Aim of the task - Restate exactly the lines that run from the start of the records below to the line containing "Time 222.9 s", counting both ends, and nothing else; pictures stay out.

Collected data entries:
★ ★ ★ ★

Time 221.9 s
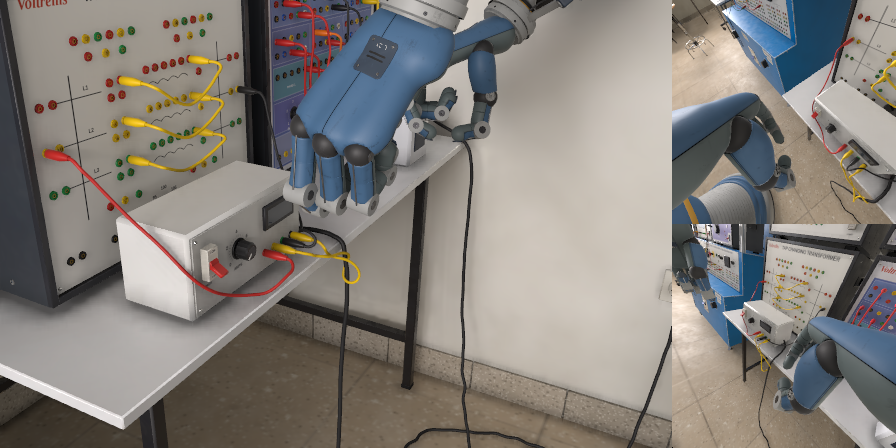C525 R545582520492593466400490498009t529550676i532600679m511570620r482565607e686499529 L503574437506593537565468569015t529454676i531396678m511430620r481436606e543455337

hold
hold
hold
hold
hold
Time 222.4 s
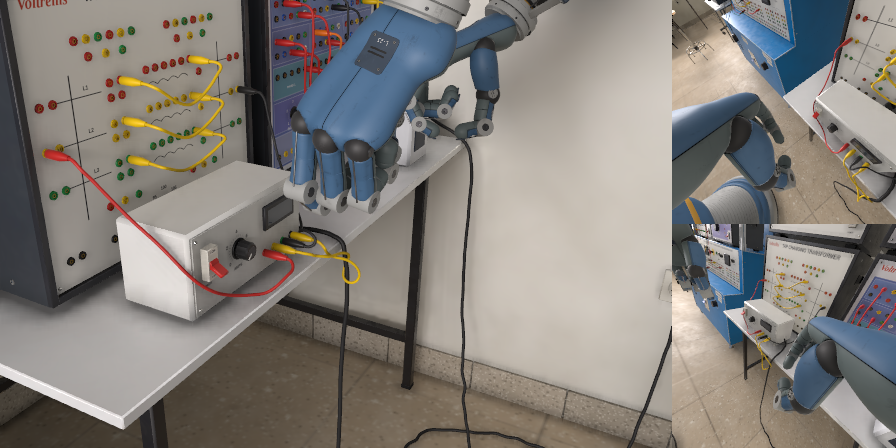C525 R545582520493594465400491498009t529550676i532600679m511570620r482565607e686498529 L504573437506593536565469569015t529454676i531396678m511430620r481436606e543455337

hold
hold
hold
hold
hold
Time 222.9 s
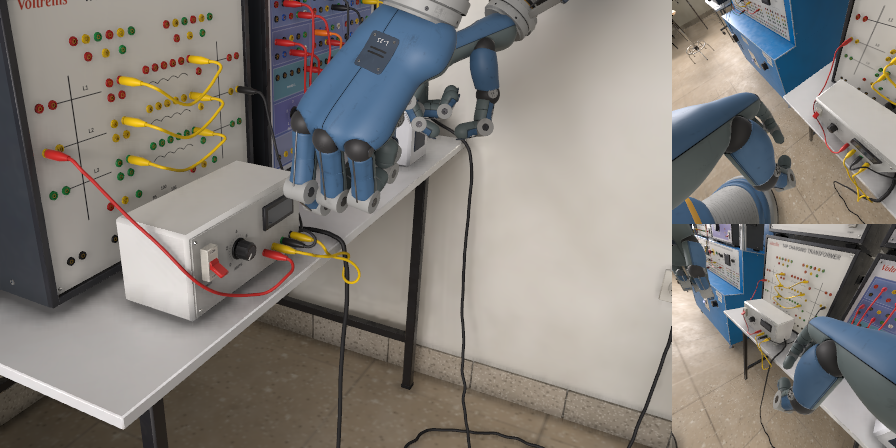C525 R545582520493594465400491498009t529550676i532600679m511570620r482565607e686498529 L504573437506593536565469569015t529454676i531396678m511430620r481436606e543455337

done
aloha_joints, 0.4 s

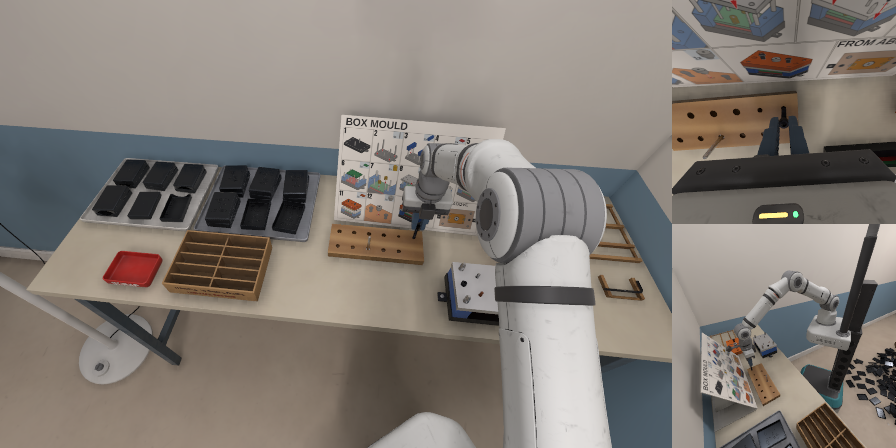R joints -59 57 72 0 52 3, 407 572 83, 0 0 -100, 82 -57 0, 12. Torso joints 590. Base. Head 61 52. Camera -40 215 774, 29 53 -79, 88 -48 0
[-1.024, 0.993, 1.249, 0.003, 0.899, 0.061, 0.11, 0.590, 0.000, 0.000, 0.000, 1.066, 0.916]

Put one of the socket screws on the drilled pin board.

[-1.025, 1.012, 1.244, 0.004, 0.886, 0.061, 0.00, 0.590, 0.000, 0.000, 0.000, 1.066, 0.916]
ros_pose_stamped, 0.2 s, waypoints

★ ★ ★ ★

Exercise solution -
Time 221.9 s
C525 R545582520492593466400490498009t529550676i532600679m511570620r482565607e686499529 L503574437506593537565468569015t529454676i531396678m511430620r481436606e543455337

hold
hold
hold
hold
hold
Time 222.4 s
C525 R545582520493594465400491498009t529550676i532600679m511570620r482565607e686498529 L504573437506593536565469569015t529454676i531396678m511430620r481436606e543455337

hold
hold
hold
hold
hold
Time 222.9 s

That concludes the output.